The Nature of Things
By Karen Golland
I began making pom-poms after my partner was diagnosed with cancer. The joy of making something quickly focused my attention and momentarily relieved my fears. As his illness progressed I invited others to make pom-poms. Craft became a way for people to spend time with us, in our home. The repetition was comforting and people opened up. Having something to do with our hands shifted the focus from words, making human connection easier. After Steve died communal crafting became a way for me to connect with other people’s experience of death. This accumulation became ‘The Nature of Things.'
A light touch
By Kerrie Marriott Anderson
Living with a terminal illness and grief can feel like living in a bubble. Removed from the world’s colour of activity.

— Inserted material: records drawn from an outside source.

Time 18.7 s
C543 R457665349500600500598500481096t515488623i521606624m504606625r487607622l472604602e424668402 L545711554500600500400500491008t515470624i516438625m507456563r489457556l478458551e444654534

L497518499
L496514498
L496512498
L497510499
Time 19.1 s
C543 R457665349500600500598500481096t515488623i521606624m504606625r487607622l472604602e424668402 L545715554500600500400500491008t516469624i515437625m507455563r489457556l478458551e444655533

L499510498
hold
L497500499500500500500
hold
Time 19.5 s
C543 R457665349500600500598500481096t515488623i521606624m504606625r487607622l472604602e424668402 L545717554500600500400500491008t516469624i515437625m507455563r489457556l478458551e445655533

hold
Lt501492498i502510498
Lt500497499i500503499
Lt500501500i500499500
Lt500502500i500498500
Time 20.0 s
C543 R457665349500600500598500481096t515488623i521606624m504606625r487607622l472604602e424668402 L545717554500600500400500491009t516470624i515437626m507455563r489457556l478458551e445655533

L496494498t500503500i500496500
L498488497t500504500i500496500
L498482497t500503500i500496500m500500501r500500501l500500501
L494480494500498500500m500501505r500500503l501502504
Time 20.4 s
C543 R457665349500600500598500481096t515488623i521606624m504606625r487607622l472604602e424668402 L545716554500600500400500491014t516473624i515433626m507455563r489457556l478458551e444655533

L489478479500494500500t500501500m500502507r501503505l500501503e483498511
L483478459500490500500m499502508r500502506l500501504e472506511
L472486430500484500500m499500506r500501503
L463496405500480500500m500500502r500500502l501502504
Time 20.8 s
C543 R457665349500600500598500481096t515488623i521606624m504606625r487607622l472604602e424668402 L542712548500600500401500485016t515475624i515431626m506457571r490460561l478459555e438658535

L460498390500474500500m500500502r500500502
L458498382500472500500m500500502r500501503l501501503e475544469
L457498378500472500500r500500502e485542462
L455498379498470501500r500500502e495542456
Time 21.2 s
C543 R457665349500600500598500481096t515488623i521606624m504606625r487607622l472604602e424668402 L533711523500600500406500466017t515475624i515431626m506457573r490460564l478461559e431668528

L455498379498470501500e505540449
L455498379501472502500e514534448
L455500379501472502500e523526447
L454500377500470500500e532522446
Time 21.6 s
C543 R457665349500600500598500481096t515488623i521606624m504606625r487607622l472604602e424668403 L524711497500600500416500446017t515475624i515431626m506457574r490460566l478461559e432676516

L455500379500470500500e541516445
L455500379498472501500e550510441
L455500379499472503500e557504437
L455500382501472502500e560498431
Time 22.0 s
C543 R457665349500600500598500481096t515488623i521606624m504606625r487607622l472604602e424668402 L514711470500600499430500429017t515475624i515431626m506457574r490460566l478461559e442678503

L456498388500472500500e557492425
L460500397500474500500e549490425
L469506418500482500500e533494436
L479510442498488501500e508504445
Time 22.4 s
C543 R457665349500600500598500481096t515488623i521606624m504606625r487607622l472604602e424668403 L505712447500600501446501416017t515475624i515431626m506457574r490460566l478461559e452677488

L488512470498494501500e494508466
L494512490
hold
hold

An invisible barrier that can offer protection but can also keep emotion, conversation, support and even love from being shared. Offering a hand. Connecting through touch. Just holding hands, be it clinging tightly by finger tips or gently held can provide support and care with a wrapping of light, colour and warmth. A connection to community. Arms are positioned to show either is able to support the other and folds of the dress represent the wrinkles of life.
When Does The Lonliness End?
By Anna Koorey
The phrase "Connecting with Community," sounds so easy, but for those living in isolation just the thought of leaving the safety of home is an impossible task. The girl in the image has her back turned away from us, and gives the impression of turning away from the community, but perhaps it's community that has turned away from her.